- Leader: Francesco Saverio Romano
- Founded: 20 January 2011
- Dissolved: 14 March 2013
- Ideology: Regionalism Christian democracy Liberal conservatism
- Political position: Centre-right

= People and Territory =

Italian parliamentary group

People and Territory (Popolo e Territorio, PT), originally Responsible Initiative (Iniziativa Responsabile), was a centre-right parliamentary party active in the Chamber of Deputies of Italy in 2011–2013. Launched on 20 January 2011, the group was supportive of Berlusconi IV Cabinet. A large majority of its members were elected in Southern Italy. Its counterpart in the Senate was National Cohesion, which was composed mainly of splinters from Future and Freedom.

On 23 March 2011, Francesco Saverio Romano, a group member, was appointed minister of Agriculture.

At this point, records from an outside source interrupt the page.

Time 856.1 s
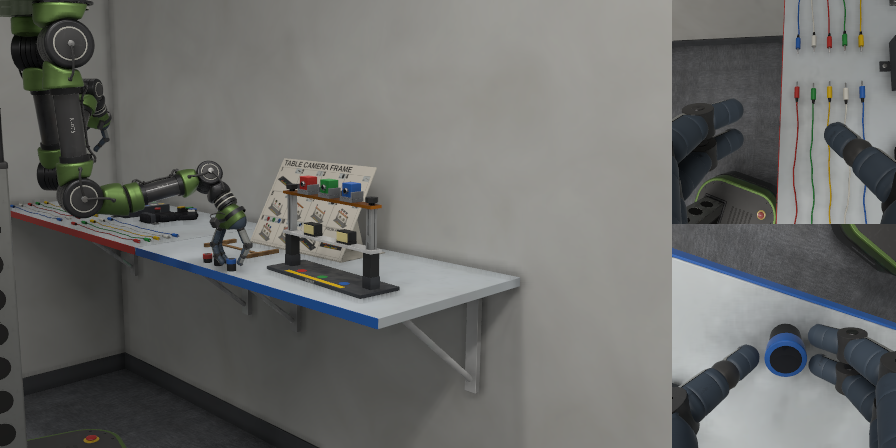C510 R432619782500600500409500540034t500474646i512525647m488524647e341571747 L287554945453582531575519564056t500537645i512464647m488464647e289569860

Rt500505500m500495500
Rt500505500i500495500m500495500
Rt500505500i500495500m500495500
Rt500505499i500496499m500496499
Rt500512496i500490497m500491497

On 5 May 2011 Silvio Berlusconi appointed three under-secretaries from PT/IR: Giampiero Catone (Environment), Bruno Cesario and Catia Polidori (Economy and Finance).

==Composition==
===Latest members===
The group included:
- The Populars of Italy Tomorrow (I Popolari di Italia Domani, PID)
  - ideology: Christian democracy, regionalism
  - leader: Francesco Saverio Romano
  - 4 deputies: Pippo Gianni, Michele Pisacane, Francesco Saverio Romano, Giuseppe Ruvolo
- Popular Action (Azione Popolare, AP)
  - ideology: National conservatism, liberal conservatism
  - leader: Silvano Moffa
  - 3 deputies: Silvano Moffa, Catia Polidori, Maria Grazia Siliquini
- Movement of National Responsibility (Movimento di Responsabilità Nazionale, MRN)
  - ideology: Centrism, populism
  - leader: Domenico Scilipoti
  - 3 deputies: Massimo Calearo, Bruno Cesario, Domenico Scilipoti
- Alliance of the Centre (Alleanza di Centro, AdC)
  - ideology: Christian democracy
  - leader: Francesco Pionati
  - 1 deputy: Francesco Pionati
- Popular Agreement (Intesa Popolare, IP)
  - ideology: Christian democracy
  - leader: Giampiero Catone
  - 1 deputy: Giampiero Catone (previously La Discussione and Christian Democracy)
- 7 deputies of The People of Freedom (PdL) who joined the group for technical reasons:
  - Vincenzo D'Anna, Giancarlo Lehner, Roberto Marmo, Giovanni Mottola, Andrea Orsini, Maria Elena Stasi, Vincenzo Taddei
- We the South (Noi Sud, NS)
  - ideology: Regionalism
  - leader: Antonio Milo
  - 2 deputies: Antonio Milo, Antonio Razzi.

===Former members===
The group originally included also 4 others deputies of We the South (NS): Elio Belcastro (who was appointed under-secretary for the Environment by Berlusconi on 28 July 2007, in representation of IR/PT, Arturo Iannaccone, Americo Porfidia and Lucio Sardelli (who left the party in the summer of 2011).

Three more deputies from the PdL (Mario Pepe, Gerardo Soglia and Carlo Nola) were members of the group for some time.

Other former members of the group include Paolo Guzzanti (ex-PSI/FI/PdL/PLI) and Maurizio Grassano (ex-LN/LD/AdC).